Function navtk::inertial::calc_force_ned(const Matrix3&, double, const Vector3&, const Vector3&)

Function Documentation

Vector3 navtk::inertial::calc_force_ned(const Matrix3 &C_s_to_n, double dt, const Vector3 &dth, const Vector3 &dv)

Converts a delta velocity measurement in the inertial sensor frame into a specific force measurement in the NED frame.

Applies the correction for a rotating frame using delta rotation measurements:

\( f^n_{corr, k + 1} = C_b^n \left( \delta v_{k + 1} + \frac{1}{2}\delta\theta_{k + 1}\times \delta v_{k + 1} + \frac{1}{2}\int^{t_{k + 1}}_{t_k} \delta\theta \times \ f^b - \omega^b \times \delta v \,\mathrm{d}t \right)\)

Which is eq 10.64 (11.64 in 2nd ed) of Titterton and Weston, with adjusted notation. The last term in the parentheses is a ‘high update rate’ term to correct for sculling motion, which is 0 when \( f^b \) and \( \omega^b \) are constant over the interval. We make the assumption that this is true for each measurement, and therefore this term is not implemented.

Obtaining the above equation from the ‘parent’ equation

\( f^n_{corr, k + 1} = C_b^n \left( \int^{t_{k + 1}}_{t_k}\! f^b \,\mathrm{d}t + \int^{t_{k + 1}}_{t_k}\!\delta\theta\times f^b \,\mathrm{d}t\right)\)

has raised questions, so that bit is included here for posterity. Following Savage (Strapdown Analytics, 7.2.2.2-6 through 7.2.2.2.-22), first solve this derivative and re-arrange:

\( \frac{\delta}{dt}(\delta\theta \times \delta v) = \omega \times \delta v + \delta\theta \times f \)

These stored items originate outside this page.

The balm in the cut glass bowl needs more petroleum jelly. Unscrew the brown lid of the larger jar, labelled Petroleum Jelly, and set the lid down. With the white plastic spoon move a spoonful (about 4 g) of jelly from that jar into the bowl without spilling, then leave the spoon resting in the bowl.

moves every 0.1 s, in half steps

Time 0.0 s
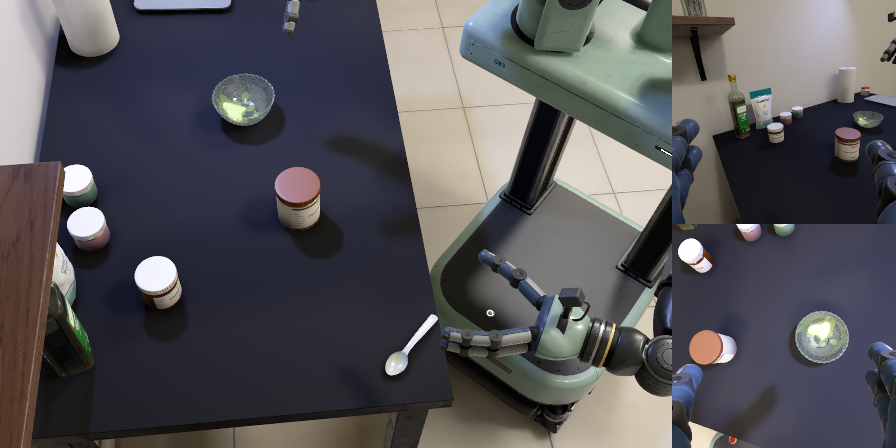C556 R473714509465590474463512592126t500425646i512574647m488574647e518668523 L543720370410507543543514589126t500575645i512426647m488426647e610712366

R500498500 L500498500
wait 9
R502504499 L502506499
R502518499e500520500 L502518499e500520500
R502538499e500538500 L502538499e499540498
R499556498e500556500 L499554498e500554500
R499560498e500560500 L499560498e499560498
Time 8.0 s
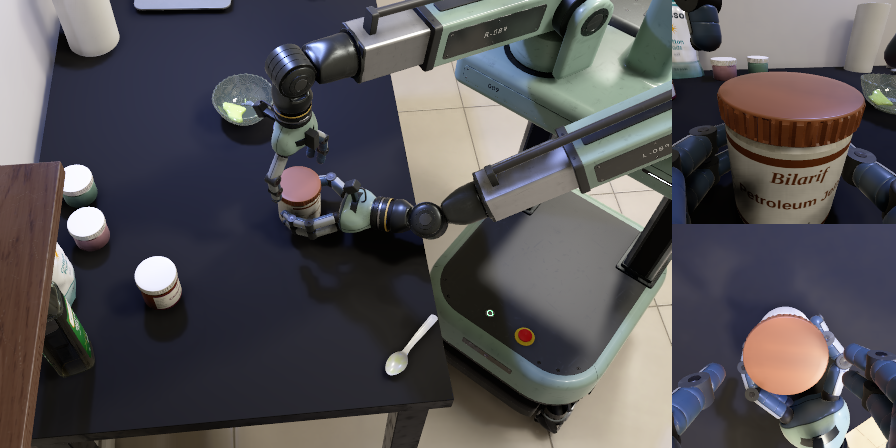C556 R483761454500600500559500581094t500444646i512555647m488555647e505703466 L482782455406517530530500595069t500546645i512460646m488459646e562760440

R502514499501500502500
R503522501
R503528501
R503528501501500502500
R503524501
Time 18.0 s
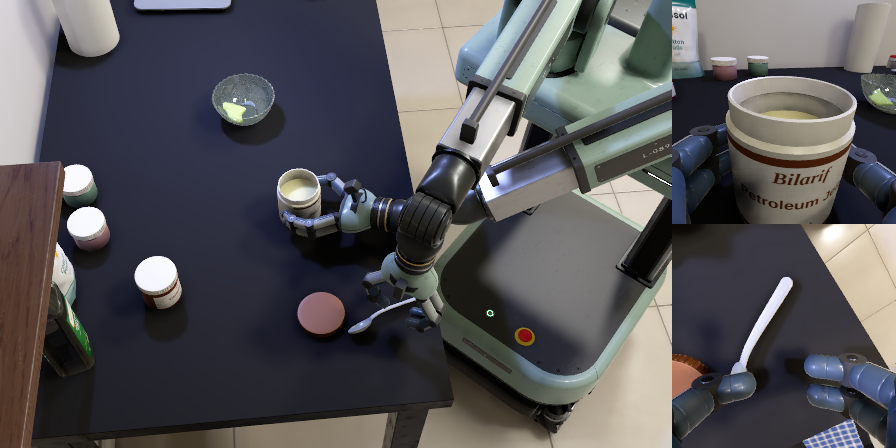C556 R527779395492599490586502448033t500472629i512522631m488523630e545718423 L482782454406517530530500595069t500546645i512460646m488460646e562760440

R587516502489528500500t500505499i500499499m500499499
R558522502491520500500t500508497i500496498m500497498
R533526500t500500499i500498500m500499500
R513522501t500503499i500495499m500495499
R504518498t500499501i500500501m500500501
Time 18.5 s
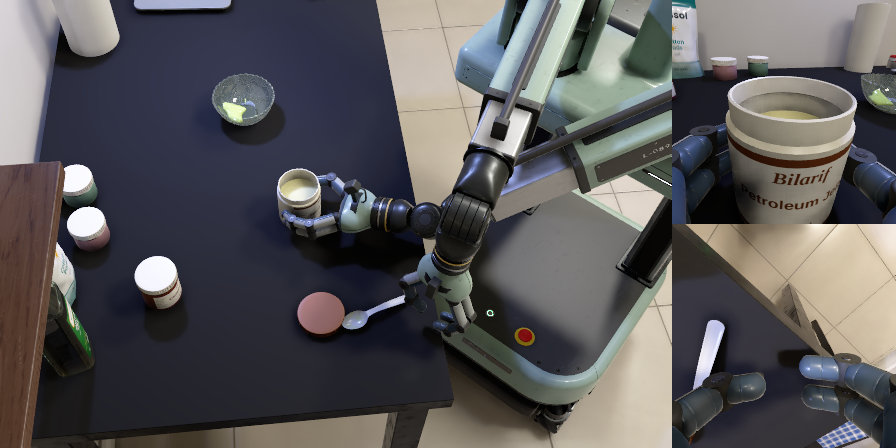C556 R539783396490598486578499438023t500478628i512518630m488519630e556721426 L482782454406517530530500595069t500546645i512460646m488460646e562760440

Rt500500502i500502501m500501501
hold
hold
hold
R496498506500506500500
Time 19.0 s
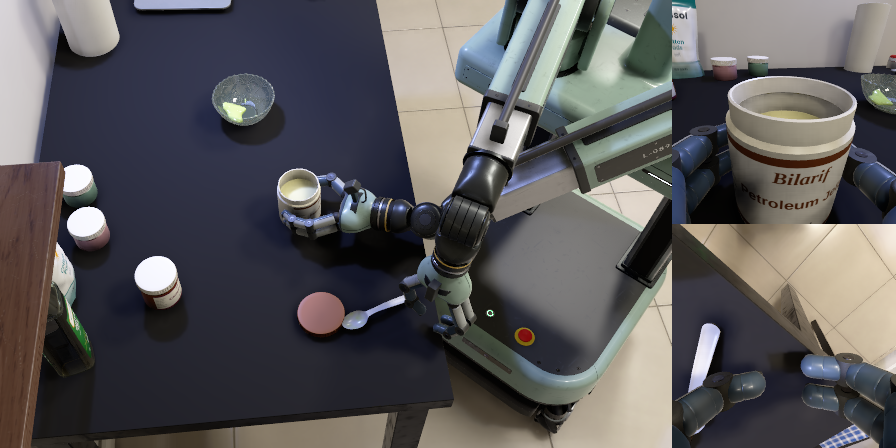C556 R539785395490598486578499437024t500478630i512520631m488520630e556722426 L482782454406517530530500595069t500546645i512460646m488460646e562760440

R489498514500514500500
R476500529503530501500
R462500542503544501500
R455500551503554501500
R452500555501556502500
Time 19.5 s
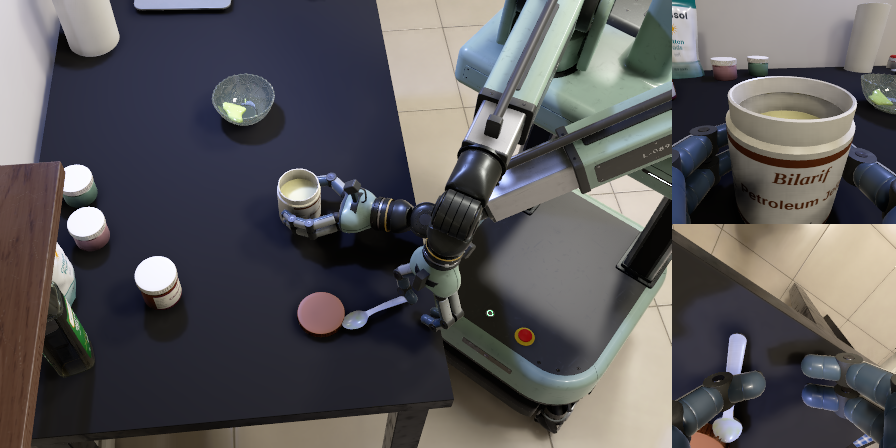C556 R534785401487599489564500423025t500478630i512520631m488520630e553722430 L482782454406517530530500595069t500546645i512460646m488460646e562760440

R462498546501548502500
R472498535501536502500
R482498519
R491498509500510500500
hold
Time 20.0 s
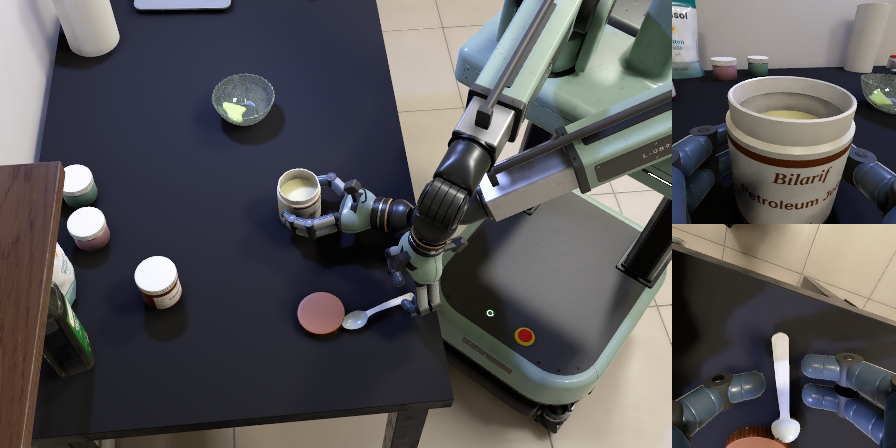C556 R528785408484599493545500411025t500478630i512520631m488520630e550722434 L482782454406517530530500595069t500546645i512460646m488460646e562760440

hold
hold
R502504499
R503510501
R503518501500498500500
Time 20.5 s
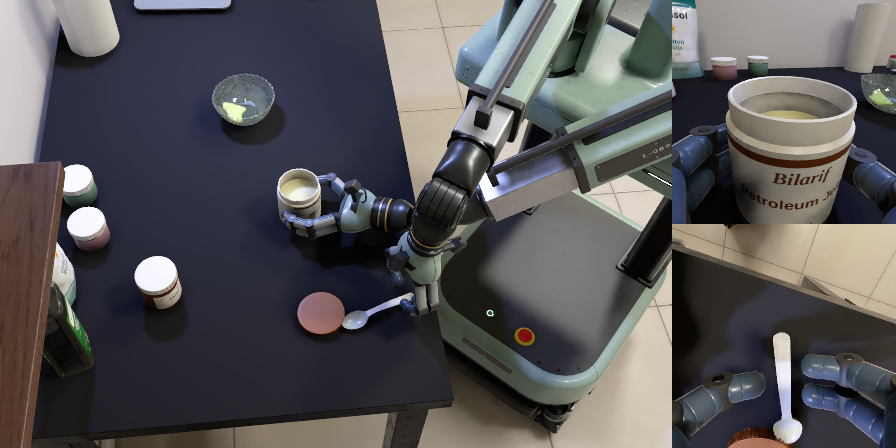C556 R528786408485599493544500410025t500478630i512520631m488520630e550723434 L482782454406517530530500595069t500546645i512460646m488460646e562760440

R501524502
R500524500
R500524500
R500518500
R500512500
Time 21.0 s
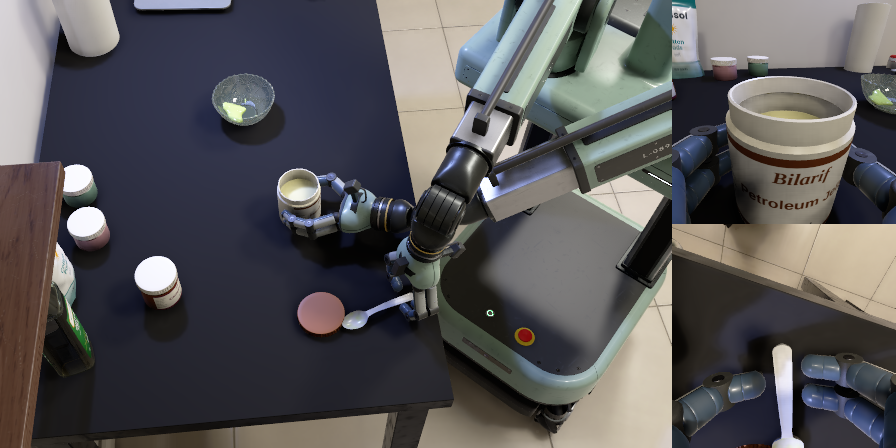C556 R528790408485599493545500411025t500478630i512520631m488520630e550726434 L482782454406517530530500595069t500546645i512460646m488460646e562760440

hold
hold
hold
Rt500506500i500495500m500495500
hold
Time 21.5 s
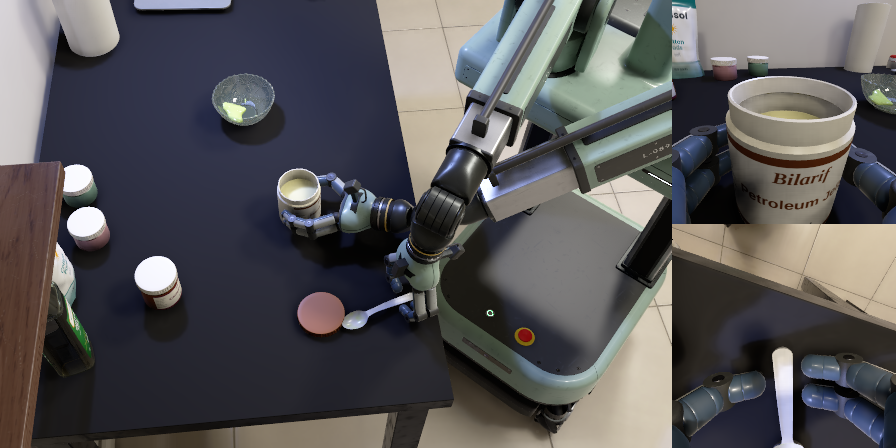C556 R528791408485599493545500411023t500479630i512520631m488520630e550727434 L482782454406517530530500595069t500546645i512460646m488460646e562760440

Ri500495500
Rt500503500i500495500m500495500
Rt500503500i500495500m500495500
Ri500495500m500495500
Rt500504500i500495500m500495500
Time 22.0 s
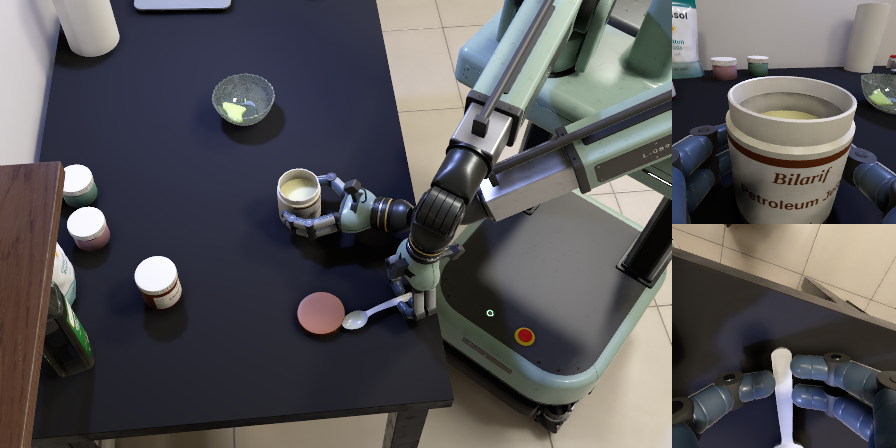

\( \delta\theta \times f = \frac{\delta}{dt}(\delta\theta \times\delta v) - \omega \times \delta v \)

Also,

\( \delta\theta \times f = \frac{1}{2}\delta\theta \times f + \frac{1}{2} \delta\theta \times f \)

Then substitute the first into the second and get

\( \delta\theta \times f = \frac{1}{2}\delta\theta \times f + \frac{1}{2}( \frac{\delta}{dt}(\delta\theta \times\delta v) - \omega \times f )\)

which can then be substituted into the integral in the ‘parent’ equation

\( \int^{t_{k + 1}}_{t_k}\!\delta\theta \times f \,\mathrm{d}t = \frac{1}{2}\int^{t_{k + 1}}_{t_k}\!\delta\theta \times f\,\mathrm{d}t + \frac{1}{2}\int^{t_{k + 1}}_{t_k}\!( \frac{\delta}{dt}(\delta\theta \times\delta v) - \omega \times f)\,\mathrm{d}t\)

and simplified to

\( \int^{t_{k + 1}}_{t_k}\!\delta\theta \times f \,\mathrm{d}t = \frac{1}{2}\delta\theta_{k + 1} \times\delta v_{k + 1} + \frac{1}{2}\int^{t_{k + 1}}_{t_k}\!\delta\theta \times f - \omega \times f\,\mathrm{d}t\)

Parameters

  • C_s_to_n – DCM that would rotate dv from the inertial sensor frame to the NED frame.

  • dt – Delta time over which dv is valid (s).

  • dth – Vector3 of delta rotation values over the dt period (rad), in the inertial sensor frame.

  • dv – Vector3 of delta velocity values over the dt period (m/s), in the inertial sensor frame.

Returns

Vector3 of specific force measurements in the navigation frame (m/s^2).